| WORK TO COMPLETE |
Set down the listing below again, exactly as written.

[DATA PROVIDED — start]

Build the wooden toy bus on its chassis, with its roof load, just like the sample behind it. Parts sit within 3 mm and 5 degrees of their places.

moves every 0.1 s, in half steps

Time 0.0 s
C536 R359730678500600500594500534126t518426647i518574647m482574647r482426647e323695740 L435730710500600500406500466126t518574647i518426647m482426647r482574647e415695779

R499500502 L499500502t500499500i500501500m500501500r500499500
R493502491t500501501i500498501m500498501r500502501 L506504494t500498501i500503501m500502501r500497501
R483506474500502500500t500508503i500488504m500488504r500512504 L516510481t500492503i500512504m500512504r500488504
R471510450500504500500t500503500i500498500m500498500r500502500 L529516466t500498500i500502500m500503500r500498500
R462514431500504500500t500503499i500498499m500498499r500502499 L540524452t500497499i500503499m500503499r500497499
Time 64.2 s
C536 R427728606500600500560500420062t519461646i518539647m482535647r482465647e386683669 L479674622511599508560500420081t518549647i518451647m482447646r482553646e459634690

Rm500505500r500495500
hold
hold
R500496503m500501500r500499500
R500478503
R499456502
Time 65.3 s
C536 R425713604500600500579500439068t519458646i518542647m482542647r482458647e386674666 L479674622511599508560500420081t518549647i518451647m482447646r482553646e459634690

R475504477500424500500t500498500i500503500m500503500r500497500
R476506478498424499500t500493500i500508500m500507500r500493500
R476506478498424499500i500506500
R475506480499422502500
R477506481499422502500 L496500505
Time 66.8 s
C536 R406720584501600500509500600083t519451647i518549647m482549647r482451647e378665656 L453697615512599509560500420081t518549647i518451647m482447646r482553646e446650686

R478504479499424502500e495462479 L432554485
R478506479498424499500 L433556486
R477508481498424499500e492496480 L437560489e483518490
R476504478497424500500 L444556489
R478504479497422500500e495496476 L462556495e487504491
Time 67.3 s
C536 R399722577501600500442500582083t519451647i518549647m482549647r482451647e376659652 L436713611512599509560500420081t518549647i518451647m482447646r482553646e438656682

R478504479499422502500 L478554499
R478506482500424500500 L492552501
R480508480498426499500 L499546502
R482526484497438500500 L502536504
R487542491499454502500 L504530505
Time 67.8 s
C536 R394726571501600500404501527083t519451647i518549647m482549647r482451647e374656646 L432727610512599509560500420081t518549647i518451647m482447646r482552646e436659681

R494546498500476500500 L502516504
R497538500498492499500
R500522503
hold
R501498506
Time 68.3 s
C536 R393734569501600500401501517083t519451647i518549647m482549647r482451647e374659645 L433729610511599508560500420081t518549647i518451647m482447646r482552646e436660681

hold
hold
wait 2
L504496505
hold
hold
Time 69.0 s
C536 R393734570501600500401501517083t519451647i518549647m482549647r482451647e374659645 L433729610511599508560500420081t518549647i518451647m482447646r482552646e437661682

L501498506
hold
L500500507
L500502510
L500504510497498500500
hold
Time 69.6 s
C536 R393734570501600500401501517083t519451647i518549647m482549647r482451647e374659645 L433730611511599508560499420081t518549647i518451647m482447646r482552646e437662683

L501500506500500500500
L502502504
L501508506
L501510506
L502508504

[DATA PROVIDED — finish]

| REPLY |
Build the wooden toy bus on its chassis, with its roof load, just like the sample behind it. Parts sit within 3 mm and 5 degrees of their places.

moves every 0.1 s, in half steps

Time 0.0 s
C536 R359730678500600500594500534126t518426647i518574647m482574647r482426647e323695740 L435730710500600500406500466126t518574647i518426647m482426647r482574647e415695779

R499500502 L499500502t500499500i500501500m500501500r500499500
R493502491t500501501i500498501m500498501r500502501 L506504494t500498501i500503501m500502501r500497501
R483506474500502500500t500508503i500488504m500488504r500512504 L516510481t500492503i500512504m500512504r500488504
R471510450500504500500t500503500i500498500m500498500r500502500 L529516466t500498500i500502500m500503500r500498500
R462514431500504500500t500503499i500498499m500498499r500502499 L540524452t500497499i500503499m500503499r500497499
Time 64.2 s
C536 R427728606500600500560500420062t519461646i518539647m482535647r482465647e386683669 L479674622511599508560500420081t518549647i518451647m482447646r482553646e459634690

Rm500505500r500495500
hold
hold
R500496503m500501500r500499500
R500478503
R499456502
Time 65.3 s
C536 R425713604500600500579500439068t519458646i518542647m482542647r482458647e386674666 L479674622511599508560500420081t518549647i518451647m482447646r482553646e459634690

R475504477500424500500t500498500i500503500m500503500r500497500
R476506478498424499500t500493500i500508500m500507500r500493500
R476506478498424499500i500506500
R475506480499422502500
R477506481499422502500 L496500505
Time 66.8 s
C536 R406720584501600500509500600083t519451647i518549647m482549647r482451647e378665656 L453697615512599509560500420081t518549647i518451647m482447646r482553646e446650686

R478504479499424502500e495462479 L432554485
R478506479498424499500 L433556486
R477508481498424499500e492496480 L437560489e483518490
R476504478497424500500 L444556489
R478504479497422500500e495496476 L462556495e487504491
Time 67.3 s
C536 R399722577501600500442500582083t519451647i518549647m482549647r482451647e376659652 L436713611512599509560500420081t518549647i518451647m482447646r482553646e438656682

R478504479499422502500 L478554499
R478506482500424500500 L492552501
R480508480498426499500 L499546502
R482526484497438500500 L502536504
R487542491499454502500 L504530505
Time 67.8 s
C536 R394726571501600500404501527083t519451647i518549647m482549647r482451647e374656646 L432727610512599509560500420081t518549647i518451647m482447646r482552646e436659681

R494546498500476500500 L502516504
R497538500498492499500
R500522503
hold
R501498506
Time 68.3 s
C536 R393734569501600500401501517083t519451647i518549647m482549647r482451647e374659645 L433729610511599508560500420081t518549647i518451647m482447646r482552646e436660681

hold
hold
wait 2
L504496505
hold
hold
Time 69.0 s
C536 R393734570501600500401501517083t519451647i518549647m482549647r482451647e374659645 L433729610511599508560500420081t518549647i518451647m482447646r482552646e437661682

L501498506
hold
L500500507
L500502510
L500504510497498500500
hold
Time 69.6 s
C536 R393734570501600500401501517083t519451647i518549647m482549647r482451647e374659645 L433730611511599508560499420081t518549647i518451647m482447646r482552646e437662683

L501500506500500500500
L502502504
L501508506
L501510506
L502508504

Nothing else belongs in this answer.